From the course: Writing to Be Heard on LinkedIn

Make your writing timely - LinkedIn Tutorial

From the course: Writing to Be Heard on LinkedIn

Make your writing timely

- The editorial team at LinkedIn meets every day to talk about what kind of pieces are doing well on LinkedIn, what we need more of, and the way we do this is by looking at what's in the news. We check the headlines to see what people are already talking about, and we ask people to write posts based on what the world is discussing. There are so many topics that you can weigh in on that allow you to put your voice into the conversation that's already happening. There is something unique that you can share in this conversation. Don't fool yourself into thinking that you have nothing to add.
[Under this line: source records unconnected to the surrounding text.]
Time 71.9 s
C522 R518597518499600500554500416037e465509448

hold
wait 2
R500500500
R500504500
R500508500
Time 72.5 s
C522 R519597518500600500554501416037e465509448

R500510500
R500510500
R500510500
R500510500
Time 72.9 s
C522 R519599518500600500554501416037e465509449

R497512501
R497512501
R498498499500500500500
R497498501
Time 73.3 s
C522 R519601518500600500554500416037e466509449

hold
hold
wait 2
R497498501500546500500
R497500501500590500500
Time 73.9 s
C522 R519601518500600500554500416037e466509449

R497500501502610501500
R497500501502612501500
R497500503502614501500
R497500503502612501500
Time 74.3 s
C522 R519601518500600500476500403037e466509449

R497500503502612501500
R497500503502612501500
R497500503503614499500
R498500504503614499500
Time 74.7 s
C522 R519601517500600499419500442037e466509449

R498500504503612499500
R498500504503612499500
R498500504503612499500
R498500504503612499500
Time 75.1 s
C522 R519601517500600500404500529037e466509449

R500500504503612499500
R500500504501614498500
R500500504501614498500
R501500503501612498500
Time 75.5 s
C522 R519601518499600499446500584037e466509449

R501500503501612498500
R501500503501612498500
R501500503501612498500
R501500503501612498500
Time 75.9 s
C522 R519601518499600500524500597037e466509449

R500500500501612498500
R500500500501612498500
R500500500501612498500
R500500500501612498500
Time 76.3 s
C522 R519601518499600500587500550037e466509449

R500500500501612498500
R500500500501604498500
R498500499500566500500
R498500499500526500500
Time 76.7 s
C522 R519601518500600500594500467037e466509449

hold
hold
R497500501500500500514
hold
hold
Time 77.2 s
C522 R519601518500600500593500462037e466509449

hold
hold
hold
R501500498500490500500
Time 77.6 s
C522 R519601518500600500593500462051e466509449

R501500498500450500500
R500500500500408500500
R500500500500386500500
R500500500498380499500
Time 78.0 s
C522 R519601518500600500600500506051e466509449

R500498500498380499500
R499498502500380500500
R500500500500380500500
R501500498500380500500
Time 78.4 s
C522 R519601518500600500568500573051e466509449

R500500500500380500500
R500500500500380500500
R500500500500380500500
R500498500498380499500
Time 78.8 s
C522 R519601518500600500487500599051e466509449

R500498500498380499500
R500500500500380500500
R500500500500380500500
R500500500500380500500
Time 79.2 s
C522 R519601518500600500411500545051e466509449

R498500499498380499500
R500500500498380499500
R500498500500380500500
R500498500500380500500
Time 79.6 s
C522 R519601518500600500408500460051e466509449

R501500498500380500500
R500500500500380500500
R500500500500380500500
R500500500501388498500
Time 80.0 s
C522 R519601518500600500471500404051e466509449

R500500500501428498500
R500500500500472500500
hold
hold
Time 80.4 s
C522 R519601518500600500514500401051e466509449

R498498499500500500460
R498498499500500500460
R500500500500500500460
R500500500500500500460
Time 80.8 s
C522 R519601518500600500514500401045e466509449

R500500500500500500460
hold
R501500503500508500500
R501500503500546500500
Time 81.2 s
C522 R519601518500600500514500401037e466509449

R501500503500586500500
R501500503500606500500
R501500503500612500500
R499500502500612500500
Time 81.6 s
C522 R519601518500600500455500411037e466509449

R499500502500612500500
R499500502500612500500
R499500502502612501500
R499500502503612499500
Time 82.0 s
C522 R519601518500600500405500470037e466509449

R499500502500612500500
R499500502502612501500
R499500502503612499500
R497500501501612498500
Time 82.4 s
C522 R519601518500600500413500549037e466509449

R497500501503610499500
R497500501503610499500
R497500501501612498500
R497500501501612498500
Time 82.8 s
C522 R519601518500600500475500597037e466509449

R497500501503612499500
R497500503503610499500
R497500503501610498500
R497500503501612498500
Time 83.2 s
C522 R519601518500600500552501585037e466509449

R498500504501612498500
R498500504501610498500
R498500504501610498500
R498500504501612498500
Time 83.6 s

You always have something to add, so think about where you can fit in, how you can lend some personal story or some anecdote, some way of understanding or adding new insight into what's happening in the world. Writing off the headline works. One of my favorite examples is "The New York Times" had a story about the pressure cooker environment inside Amazon. It was a front-page story. 24 hours after that story came out, a engineer at Amazon wrote a post on LinkedIn about his experience at Amazon, what it was like to work there through his eyes, the good and the bad. The post blew up. It became one of the most read posts that week on LinkedIn. It got over a million views. This is someone who'd been writing for awhile on LinkedIn, doing okay, but it wasn't until this post 'til he rode off of the news and talked about things people were already talking about that suddenly the trajectory of his writing on LinkedIn completely changed. It changed so much in fact that people started writing about his post. He became the news. So, you do this right, and you become one of the headlines.